К концу XIX века ностальгия приобрела черты общественного стиля и получила пространственное выражение. «Архив» традиции, обнаруженный Гёрдером в народных песнях, больше не был брошенным на произвол судьбы. Ускользающий locus ностальгии, номадический огонек воображения, должен был быть зафиксирован ради сохранения прошлого. Памятные знаки нации были найдены в архивных каталожных карточках. Неуловимый преходящий характер ностальгии был закрыт и классифицирован во множестве архивных ящиков, витрин и шкафов-бюро. Частные коллекции позволяют соприкоснуться в своем воображении с иными временами и местами и погрузиться в мечтания и ностальгию в удобном кресле, в домашней обстановке. Буржуазный дом в Париже XIX века описывается Вальтером Беньямином как миниатюрный театр и музей, который приватизирует ностальгию и одновременно копирует ее социальную структуру, а общенациональный и частный дома, таким образом, сплетаются друг с другом. Публичная ностальгия находит выражение в различных стилях, от стиля ампир, излюбленного Наполеоном, до новых исторических стилей – неоготика, неовизантийский стиль и т. д. – так как циклы революционных изменений сопровождаются реставрациями, которые заканчиваются восстановлением большого стиля.

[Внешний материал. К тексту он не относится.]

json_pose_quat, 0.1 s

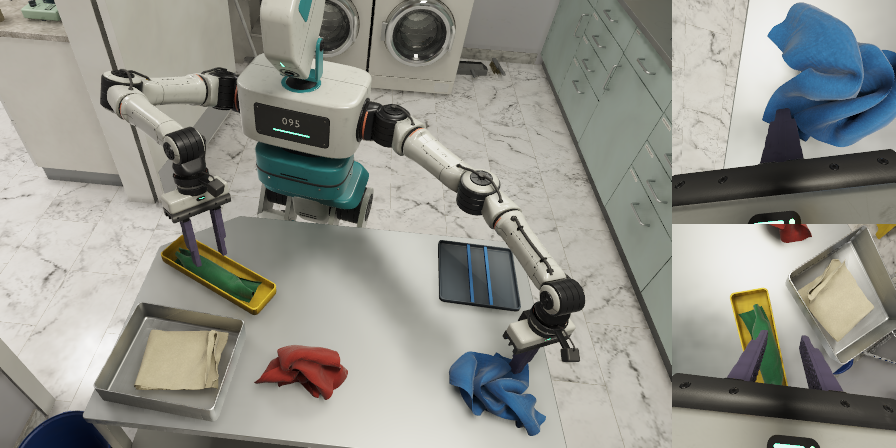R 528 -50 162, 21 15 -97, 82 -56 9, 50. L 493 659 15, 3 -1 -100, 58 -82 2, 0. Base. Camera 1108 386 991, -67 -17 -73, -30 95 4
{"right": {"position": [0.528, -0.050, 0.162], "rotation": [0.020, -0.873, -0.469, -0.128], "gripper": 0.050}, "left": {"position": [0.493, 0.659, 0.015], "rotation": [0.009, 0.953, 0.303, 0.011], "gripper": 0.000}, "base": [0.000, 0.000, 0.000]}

Ностальгия как ощущение историзма сформировалась в эпоху романтизма и стала ровесницей массовой культуры. Это началось одновременно с бумом памяти в начале XIX века, который превратил салонную культуру образованных горожан и землевладельцев в ритуальное поминовение утраченной молодости, утраченных истоков, утраченных танцев, утраченных шансов. В прекрасных образах альбомных рисунков, в практике написания стихотворений, рисования картин и размещения гербариев в дамских альбомах каждый флирт балансировал на грани превращения в memento mori. Тем не менее эта сувенирная культура салона была игривой, динамичной и интерактивной; это было частью социальной театральности, превратившей повседневную жизнь в искусство, даже если все это не заканчивалось появлением шедевров. Искусственная природа начинает играть важную роль в европейском воображении со времен эпохи барокко – само это слово означает редкую раковину моллюска. В середине XIX века любовь к гербариям, теплицам и аквариумам стала отличительной чертой буржуазного дома; это был кусок природы, пересаженный в городской дом, обрамленный и одомашненный[69]. То, что лелеяли в ту эпоху, было незавершенностью, ископаемым, руиной, миниатюрой, сувениром, а не тотальным воссозданием минувшего рая или ада. Как отмечал Селеста Олалкиага, исследуя воображение XIX века, Атлантида была не «золотым веком», который предполагалось воссоздавать, а «потерянной цивилизацией», к которой можно было прикоснуться через руины, следы и осколки. Меланхолическое чувство утраты превратилось в стиль, модную тенденцию конца XIX века.